The exclusion provision in the former subsection 152-25(2) stated:
Another partner in a partnership in which you are a partner is not your small business CGT affiliate only because the partner acts, or could reasonably be expected to act, in concert with you in relation to the affairs of the partnership.
However, the exclusion provision in subsection 328-130(2) states:
However, an individual or a company is not your affiliate merely because of the nature of the business relationship you and the individual or company share.
The exclusion provision in subsection 328-130(2) is wider than the former subsection 152-25(2) (which was limited to excluding only partners from being affiliates).

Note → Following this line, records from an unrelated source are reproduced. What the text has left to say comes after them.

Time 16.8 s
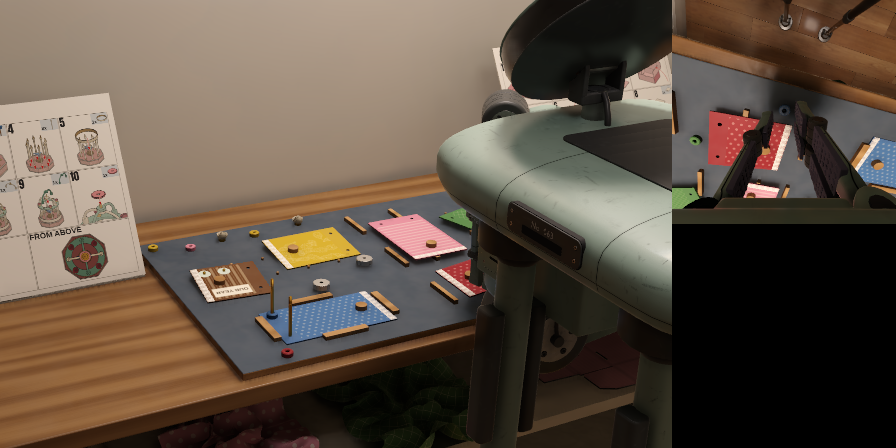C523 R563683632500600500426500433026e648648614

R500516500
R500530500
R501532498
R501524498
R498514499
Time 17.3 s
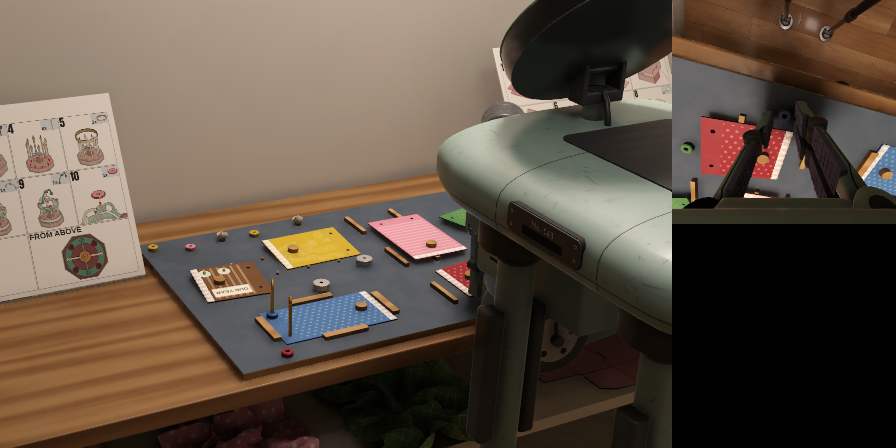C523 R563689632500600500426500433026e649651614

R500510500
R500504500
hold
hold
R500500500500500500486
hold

Subsection 328-30(2) states clearly that just because parties have a business relationship does not necessarily mean that the entities are affiliates for the purposes of section 328-130.

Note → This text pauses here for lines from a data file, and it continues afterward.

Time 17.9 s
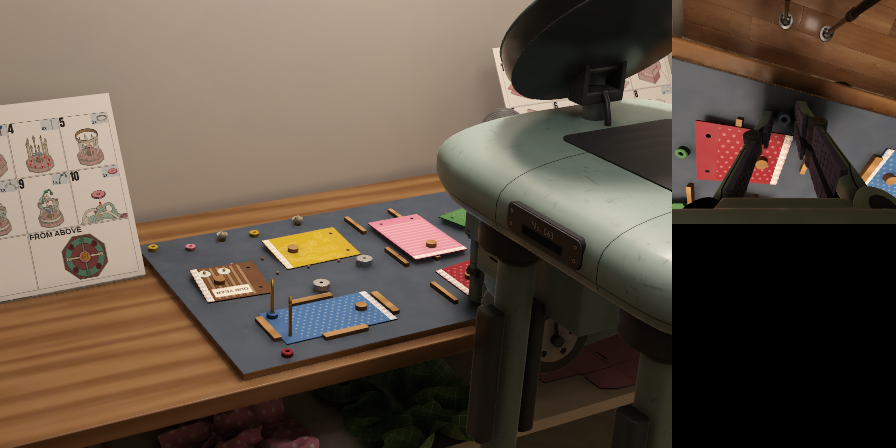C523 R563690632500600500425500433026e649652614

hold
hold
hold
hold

For the reasons explained above, we are of the view that the factors referred to by the partners to contend that the company acts ‘in concert’ with them, does not pass the affiliate test in subsection 328-130(1).
We are also of the view that all the factors referred to by the partners (i.e. the company paying dividends to each of the partners discretionary trusts and being a tenant to the partners on normal commercial terms) would also come within the exclusion provision in subsection 328-130(2), as merely being part of the ‘nature of the business relationship’ between the company and each of the partners.
Accordingly, the company is not your affiliate for the purposes of section 328-130.
Question 3
Does each of the partners in the partnership satisfy the maximum net asset value test contained in the section 152-15 of the ITAA 1997?
Summary
It is not necessary for the Commissioner to answer this question, as a basic condition to be able to claim relief under Division 152 of the ITAA 1997 has not been satisfied, i.e. the property is not considered to be an active asset.
Detailed reasoning
Section 152-10 lists a number of basic conditions that are to be satisfied before a capital gain you make may be reduced or disregarded under Division 152. As it is our view that the property did not fall within the meaning of an active asset means that one of the basic conditions in section 152-10 has not been met. Hence, it not necessary to consider whether one of the other basic conditions has been satisfied.
Question 4
Is the capital gain arising as a result of the CGT event eligible to be reduced under the small business CGT concessions contained in Subdivisions 152-C and 152-E of the ITAA 1997?
Summary
As a basic condition has not been satisfied you are not eligible to claim relief under Division 152 for the capital gain made from the sale of the property.
Detailed reasoning
Section 152-10 lists a number of basic conditions that are to be satisfied before a capital gain you make may be reduced or disregarded under Division 152. As it is our view that the property did not fall within the meaning of an active asset means that one of the basic conditions in section 152-10 has not been met. Hence, it not necessary to consider whether the capital gain made from the sale of the property is eligible to be reduced under Subdivisions 152-C and 152-E.